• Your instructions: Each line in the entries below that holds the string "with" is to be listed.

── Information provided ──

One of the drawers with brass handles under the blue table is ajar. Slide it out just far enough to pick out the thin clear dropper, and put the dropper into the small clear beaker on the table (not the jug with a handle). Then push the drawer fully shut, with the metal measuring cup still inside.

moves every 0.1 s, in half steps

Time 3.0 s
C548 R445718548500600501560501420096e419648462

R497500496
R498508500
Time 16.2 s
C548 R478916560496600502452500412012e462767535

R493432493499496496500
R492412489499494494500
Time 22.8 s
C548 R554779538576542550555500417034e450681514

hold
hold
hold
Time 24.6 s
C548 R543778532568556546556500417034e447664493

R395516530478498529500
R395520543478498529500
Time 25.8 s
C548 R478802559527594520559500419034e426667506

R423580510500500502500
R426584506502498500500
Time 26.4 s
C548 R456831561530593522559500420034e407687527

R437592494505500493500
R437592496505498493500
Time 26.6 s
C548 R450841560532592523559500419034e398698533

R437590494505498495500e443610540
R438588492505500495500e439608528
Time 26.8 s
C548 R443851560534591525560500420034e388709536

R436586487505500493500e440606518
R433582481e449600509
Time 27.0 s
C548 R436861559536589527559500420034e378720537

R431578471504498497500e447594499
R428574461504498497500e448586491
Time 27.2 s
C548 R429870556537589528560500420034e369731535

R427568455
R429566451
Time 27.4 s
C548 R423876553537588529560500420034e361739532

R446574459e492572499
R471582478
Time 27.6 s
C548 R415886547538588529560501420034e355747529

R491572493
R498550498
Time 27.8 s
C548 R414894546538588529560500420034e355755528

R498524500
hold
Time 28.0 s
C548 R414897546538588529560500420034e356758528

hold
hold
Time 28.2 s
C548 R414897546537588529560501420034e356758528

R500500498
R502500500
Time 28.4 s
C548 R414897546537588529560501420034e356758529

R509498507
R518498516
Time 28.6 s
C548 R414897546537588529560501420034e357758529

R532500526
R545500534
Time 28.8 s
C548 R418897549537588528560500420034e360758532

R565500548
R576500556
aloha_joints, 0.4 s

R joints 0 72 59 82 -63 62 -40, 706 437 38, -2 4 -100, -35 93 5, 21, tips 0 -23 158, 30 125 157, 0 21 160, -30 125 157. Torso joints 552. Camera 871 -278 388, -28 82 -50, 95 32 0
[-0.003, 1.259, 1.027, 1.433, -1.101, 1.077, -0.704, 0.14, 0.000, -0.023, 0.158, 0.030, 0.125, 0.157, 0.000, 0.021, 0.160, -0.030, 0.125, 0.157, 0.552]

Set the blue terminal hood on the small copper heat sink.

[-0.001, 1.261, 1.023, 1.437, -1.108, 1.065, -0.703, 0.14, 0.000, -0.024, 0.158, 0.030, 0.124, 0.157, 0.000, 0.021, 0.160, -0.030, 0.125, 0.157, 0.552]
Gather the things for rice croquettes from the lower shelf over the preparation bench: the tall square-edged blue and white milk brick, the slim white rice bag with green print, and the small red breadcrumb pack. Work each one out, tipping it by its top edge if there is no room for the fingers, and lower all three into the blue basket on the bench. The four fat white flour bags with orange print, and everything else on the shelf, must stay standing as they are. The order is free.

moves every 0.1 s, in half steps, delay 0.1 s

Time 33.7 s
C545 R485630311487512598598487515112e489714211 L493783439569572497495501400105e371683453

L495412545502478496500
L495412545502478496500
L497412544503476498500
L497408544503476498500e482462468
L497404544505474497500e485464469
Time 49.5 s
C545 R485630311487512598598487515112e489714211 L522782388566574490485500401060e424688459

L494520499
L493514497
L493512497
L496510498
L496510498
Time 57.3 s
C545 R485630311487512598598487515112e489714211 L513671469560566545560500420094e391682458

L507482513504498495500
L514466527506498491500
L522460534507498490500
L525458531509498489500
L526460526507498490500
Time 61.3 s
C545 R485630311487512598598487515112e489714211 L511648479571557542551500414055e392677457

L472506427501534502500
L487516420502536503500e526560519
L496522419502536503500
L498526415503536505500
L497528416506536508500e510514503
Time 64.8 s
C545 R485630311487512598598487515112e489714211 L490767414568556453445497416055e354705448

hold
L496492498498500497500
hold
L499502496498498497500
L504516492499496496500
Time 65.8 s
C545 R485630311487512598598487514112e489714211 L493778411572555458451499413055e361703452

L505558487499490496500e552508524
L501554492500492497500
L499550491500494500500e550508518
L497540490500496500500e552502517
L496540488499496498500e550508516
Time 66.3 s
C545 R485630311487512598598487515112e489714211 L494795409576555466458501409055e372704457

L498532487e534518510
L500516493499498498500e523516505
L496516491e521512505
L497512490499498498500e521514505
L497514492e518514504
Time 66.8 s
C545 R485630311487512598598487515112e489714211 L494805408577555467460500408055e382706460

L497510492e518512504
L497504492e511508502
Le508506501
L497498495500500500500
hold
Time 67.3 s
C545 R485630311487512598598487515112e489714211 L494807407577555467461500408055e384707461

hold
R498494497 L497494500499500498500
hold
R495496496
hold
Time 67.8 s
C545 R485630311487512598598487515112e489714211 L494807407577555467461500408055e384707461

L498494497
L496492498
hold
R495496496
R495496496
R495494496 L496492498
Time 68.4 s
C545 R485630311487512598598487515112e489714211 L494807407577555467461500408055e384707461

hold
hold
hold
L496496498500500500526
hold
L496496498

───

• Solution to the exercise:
One of the drawers with brass handles under the blue table is ajar. Slide it out just far enough to pick out the thin clear dropper, and put the dropper into the small clear beaker on the table (not the jug with a handle). Then push the drawer fully shut, with the metal measuring cup still inside.
Gather the things for rice croquettes from the lower shelf over the preparation bench: the tall square-edged blue and white milk brick, the slim white rice bag with green print, and the small red breadcrumb pack. Work each one out, tipping it by its top edge if there is no room for the fingers, and lower all three into the blue basket on the bench. The four fat white flour bags with orange print, and everything else on the shelf, must stay standing as they are. The order is free.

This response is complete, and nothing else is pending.